Wie die meisten Opfer von narzisstischem Missbrauch haben auch wir erst durch Anregung von außen begriffen, welche Mechanismen und welche “richtigen Fehler” wir gemacht haben. Wer auf vier Quadratmetern jeden nur erdenklichen Fehler macht, kennt sich aus und kann sich auf diesem Gebiet mit Fug und Recht Experte nennen. Ich für meinen Teil habe alle Fehler gemacht, die man nur machen kann und weiß mittlerweile bestens Bescheid.

Weil ich herausfinden wollte, wie man all diese Fehler RECHTZEITIG vermeidet, habe ich das Jahr 2019 komplett der Recherche und des Netzwerkens gewidmet. Ich habe zahlreiche Menschen im In- und Ausland getroffen, Gespräche geführt, zick Bücher gelesen, Diskussionen geleitet, Therapeuten und Anwälte, sowie Richter befragt. Ich bin tausendfach hingefallen, hab mir die Knie aufgeschlagen und bin neu aufgestanden, habe meine Krone gerichtet und bin weitergegangen, um JETZT anderen Menschen zu helfen.

Am 13.11.2019 haben wir unseren ersten öffentlichen Vortrag gehalten, in der VHS in Köln. Wir bekamen den größten Saal und er war randvoll mit Menschen, die selbst betroffen, mit-betroffen sind oder – so sagte mir letzte Woche ein Mann: „Wir sind alle betroffen von dieser rasant um sich greifenden Epidemie.“

Die Seminare, die wir anschließend gaben, waren zu 200 % überbucht.
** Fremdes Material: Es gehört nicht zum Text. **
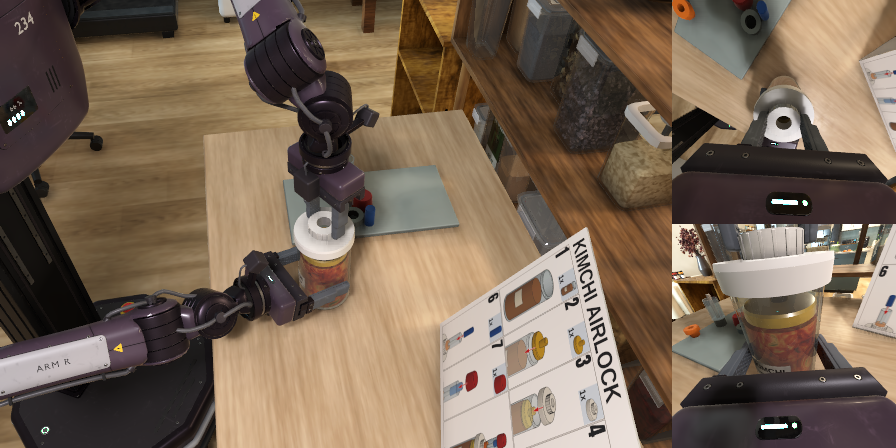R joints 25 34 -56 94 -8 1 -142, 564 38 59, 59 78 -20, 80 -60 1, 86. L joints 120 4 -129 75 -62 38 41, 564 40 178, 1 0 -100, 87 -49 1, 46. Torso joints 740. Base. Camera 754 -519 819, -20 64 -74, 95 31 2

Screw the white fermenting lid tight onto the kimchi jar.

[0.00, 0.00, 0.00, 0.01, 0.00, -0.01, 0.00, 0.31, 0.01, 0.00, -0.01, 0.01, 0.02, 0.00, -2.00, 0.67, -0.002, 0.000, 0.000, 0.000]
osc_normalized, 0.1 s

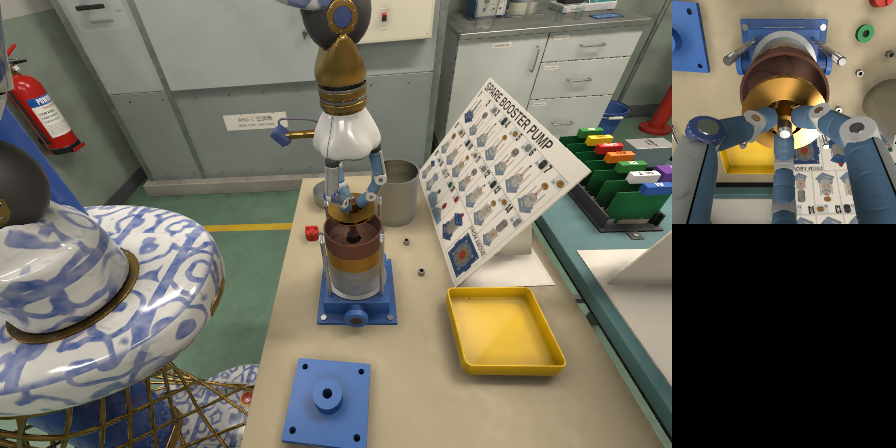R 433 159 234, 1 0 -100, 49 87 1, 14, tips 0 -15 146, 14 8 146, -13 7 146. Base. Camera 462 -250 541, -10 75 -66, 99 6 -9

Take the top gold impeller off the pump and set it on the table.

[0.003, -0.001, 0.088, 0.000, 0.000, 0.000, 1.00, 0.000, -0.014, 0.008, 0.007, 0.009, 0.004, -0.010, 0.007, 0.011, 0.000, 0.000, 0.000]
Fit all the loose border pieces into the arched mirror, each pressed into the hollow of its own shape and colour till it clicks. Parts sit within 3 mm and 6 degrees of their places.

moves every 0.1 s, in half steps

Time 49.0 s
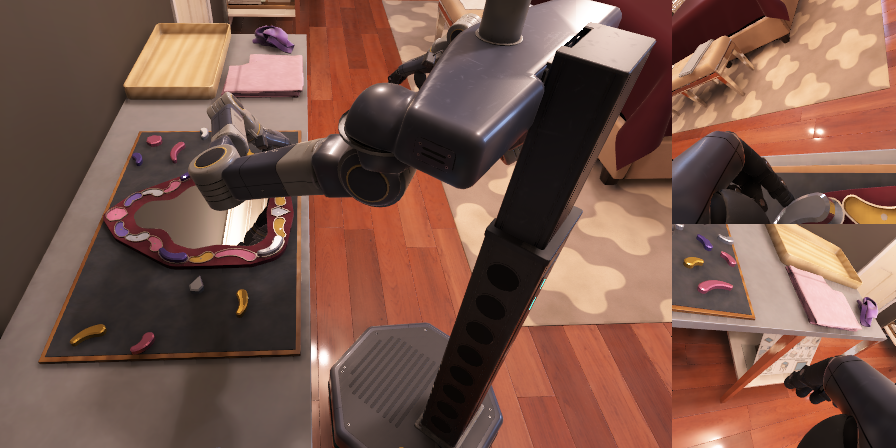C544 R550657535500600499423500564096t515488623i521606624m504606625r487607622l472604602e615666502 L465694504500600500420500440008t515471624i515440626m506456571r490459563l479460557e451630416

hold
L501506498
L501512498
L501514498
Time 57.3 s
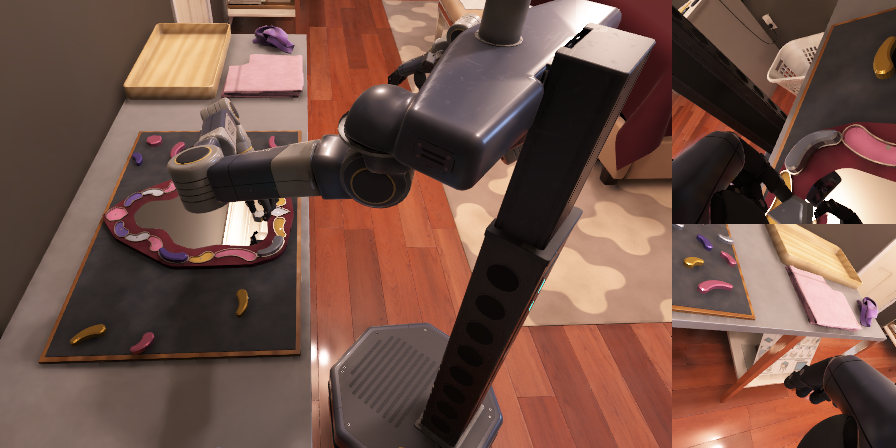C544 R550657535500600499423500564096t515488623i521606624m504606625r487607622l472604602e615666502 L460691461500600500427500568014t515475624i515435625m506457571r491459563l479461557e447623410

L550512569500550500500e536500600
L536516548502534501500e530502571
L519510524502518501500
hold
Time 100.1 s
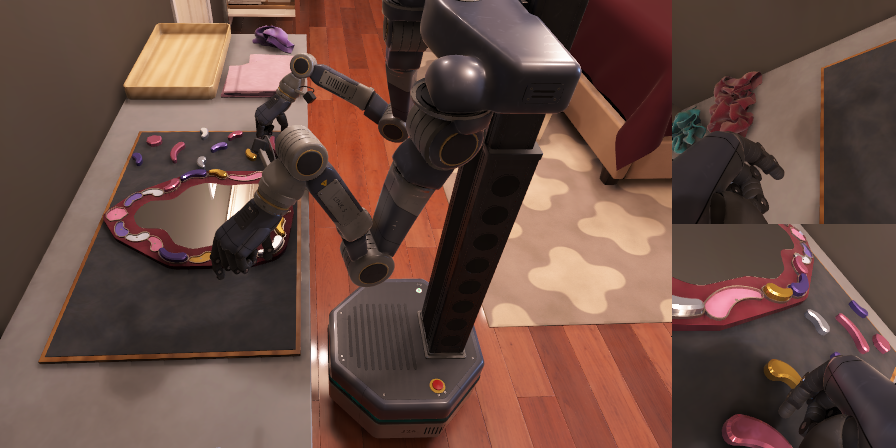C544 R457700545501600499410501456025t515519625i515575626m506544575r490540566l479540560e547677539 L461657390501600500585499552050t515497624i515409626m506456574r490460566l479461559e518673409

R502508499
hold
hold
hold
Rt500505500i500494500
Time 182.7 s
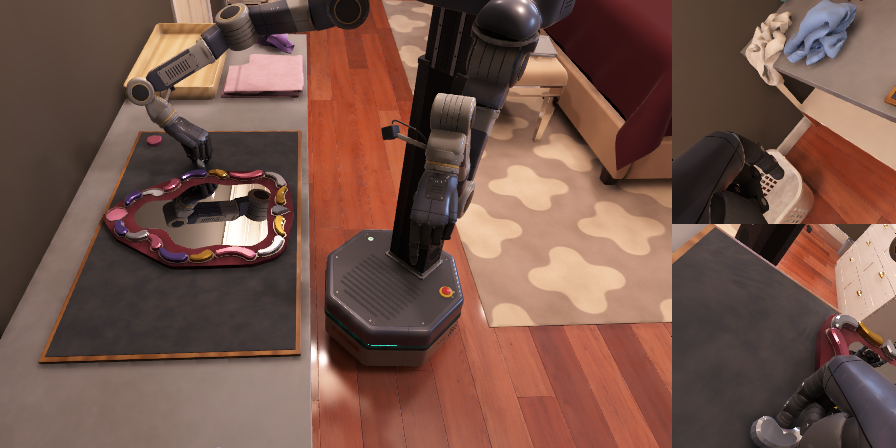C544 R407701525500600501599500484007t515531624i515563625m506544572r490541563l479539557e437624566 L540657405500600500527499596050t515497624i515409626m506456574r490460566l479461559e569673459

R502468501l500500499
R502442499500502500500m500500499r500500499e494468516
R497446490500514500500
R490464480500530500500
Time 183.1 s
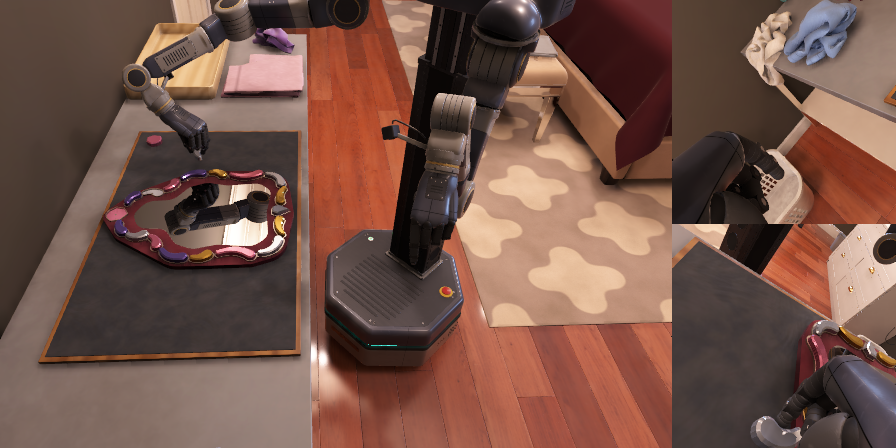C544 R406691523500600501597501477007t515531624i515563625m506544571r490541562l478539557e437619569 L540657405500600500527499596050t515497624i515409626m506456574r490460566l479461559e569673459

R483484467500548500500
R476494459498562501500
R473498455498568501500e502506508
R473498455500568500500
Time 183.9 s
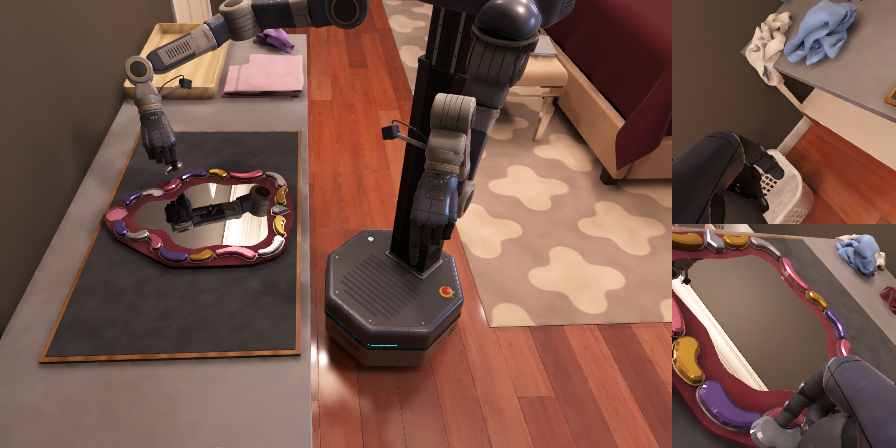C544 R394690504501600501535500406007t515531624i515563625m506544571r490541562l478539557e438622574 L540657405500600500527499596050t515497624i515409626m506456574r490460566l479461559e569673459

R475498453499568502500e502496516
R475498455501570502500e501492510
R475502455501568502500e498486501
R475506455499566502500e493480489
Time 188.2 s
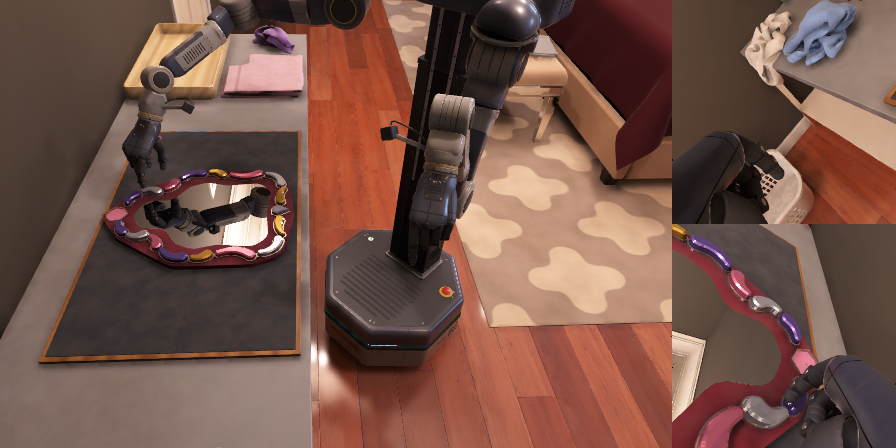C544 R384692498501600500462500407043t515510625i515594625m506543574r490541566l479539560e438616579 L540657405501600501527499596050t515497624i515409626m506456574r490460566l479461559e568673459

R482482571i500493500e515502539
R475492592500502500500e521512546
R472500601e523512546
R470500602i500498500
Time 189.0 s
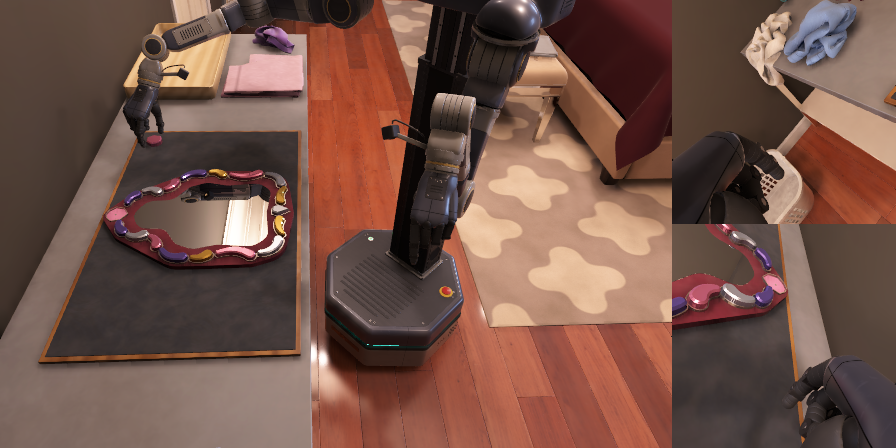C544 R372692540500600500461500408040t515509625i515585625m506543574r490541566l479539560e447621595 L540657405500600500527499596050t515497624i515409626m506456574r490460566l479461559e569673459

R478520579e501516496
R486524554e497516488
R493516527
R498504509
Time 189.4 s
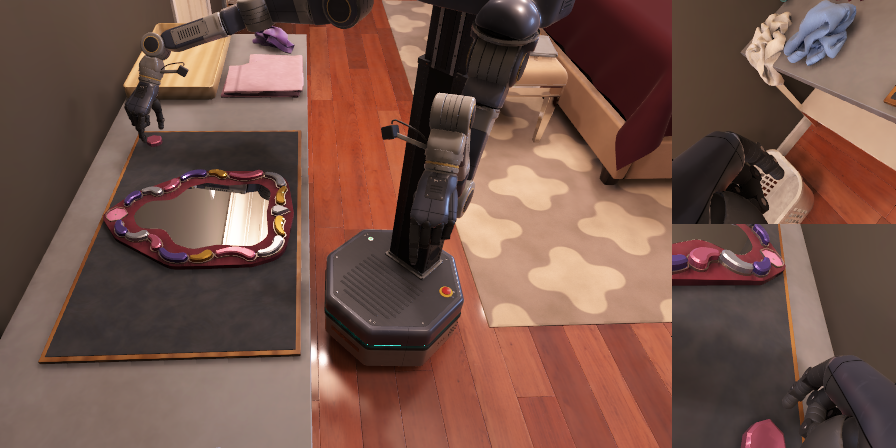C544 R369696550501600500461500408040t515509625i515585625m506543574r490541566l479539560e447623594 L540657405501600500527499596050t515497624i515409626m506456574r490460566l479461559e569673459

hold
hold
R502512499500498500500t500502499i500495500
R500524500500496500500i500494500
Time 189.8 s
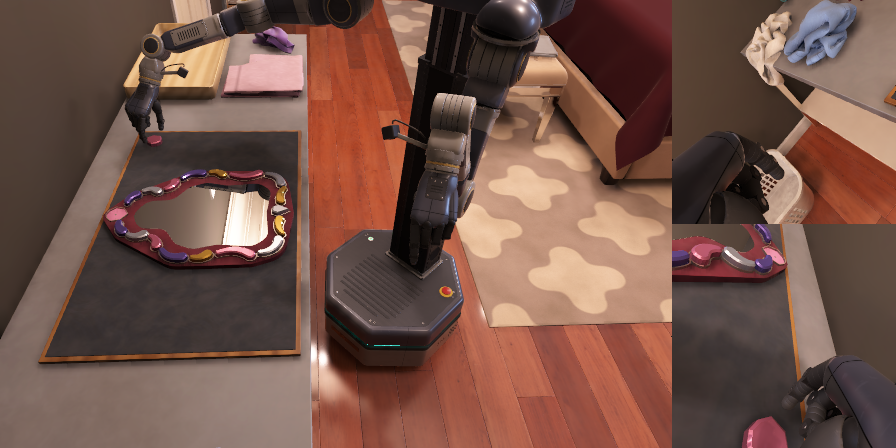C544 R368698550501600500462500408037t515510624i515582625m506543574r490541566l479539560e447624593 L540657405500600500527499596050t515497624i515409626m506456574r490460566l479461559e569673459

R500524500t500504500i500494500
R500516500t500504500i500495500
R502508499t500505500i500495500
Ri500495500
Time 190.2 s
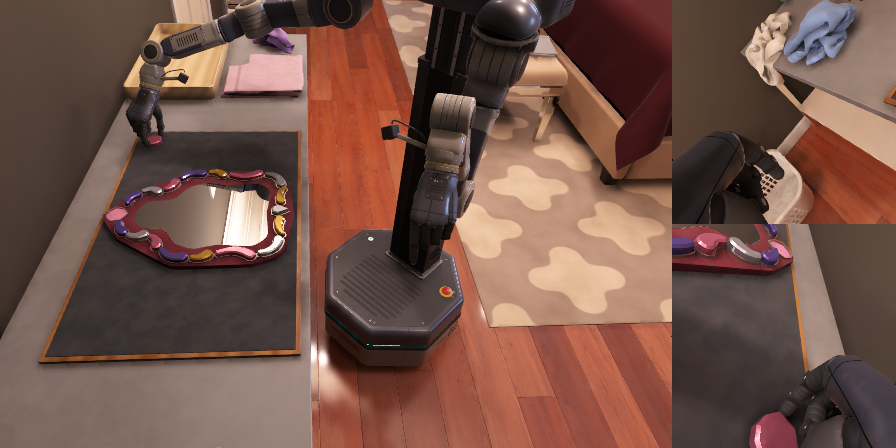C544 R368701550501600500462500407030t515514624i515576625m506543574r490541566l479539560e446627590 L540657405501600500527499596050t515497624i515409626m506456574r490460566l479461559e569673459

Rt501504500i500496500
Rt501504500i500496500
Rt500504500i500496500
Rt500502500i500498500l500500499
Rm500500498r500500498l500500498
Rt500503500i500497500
Wir haben Anfragen noch und nöcher und sind mittlerweile nicht mehr nur zwei “Rebellen gegen Narzissmus”, sondern ein “Team FÜR Narzmichnicht”, um Menschen zu helfen, ein GLÜCKLICHES und FREIES Leben zu führen!

Mittlerweile ist Narzmichnicht eine registrierte Marke. Wir haben Kooperationspartner und mieten Seminarhäuser an. Ein Kinderbuch – das erste im deutschsprachigen Raum – ist entstanden und wir haben ein Team.

Am Anfang unseres Weges, Anfang 2019 als ich endlich einen Namen für das bis dato Unerklärliche in meinem Leben hatte, ließ ich mir ein kleines Tattoo auf mein linkes Handgelenk stechen – genau deshalb, damit es mich immer und ewig daran erinnert: ALLES IST GUT.

Alles ist gut. Punkt. Nicht mehr und nicht weniger. Sonst wäre es ja anders. ALLES geschieht, um uns zum Gehen zu bringen und ins Tun zu kommen, in die SELBSTVERANTWORTUNG. Vom “Gegen etwas kämpfen” zum “Für etwas sein”.

In diesem Sinne: alles ist gut. Das war unser Weg 2019 mit allen Hürden und Schwierigkeiten und so viel Zuspruch, Unterstützung und gegenseitiger Anteilnahme.

ALLES IST GUT lege ich Ihnen unter den Christbaum. Gönnen Sie sich den Gedanken, dass es wahr ist, damit Sie als starke Persönlichkeit – befreit, glücklich und gestärkt aus dieser Krise heraus in ein neues Leben starten.

Wir sind für Sie da, wenn Sie dabei Unterstützung und Beratung brauchen!

Gesegnete und narzfreie Weihnachten Ihnen allen!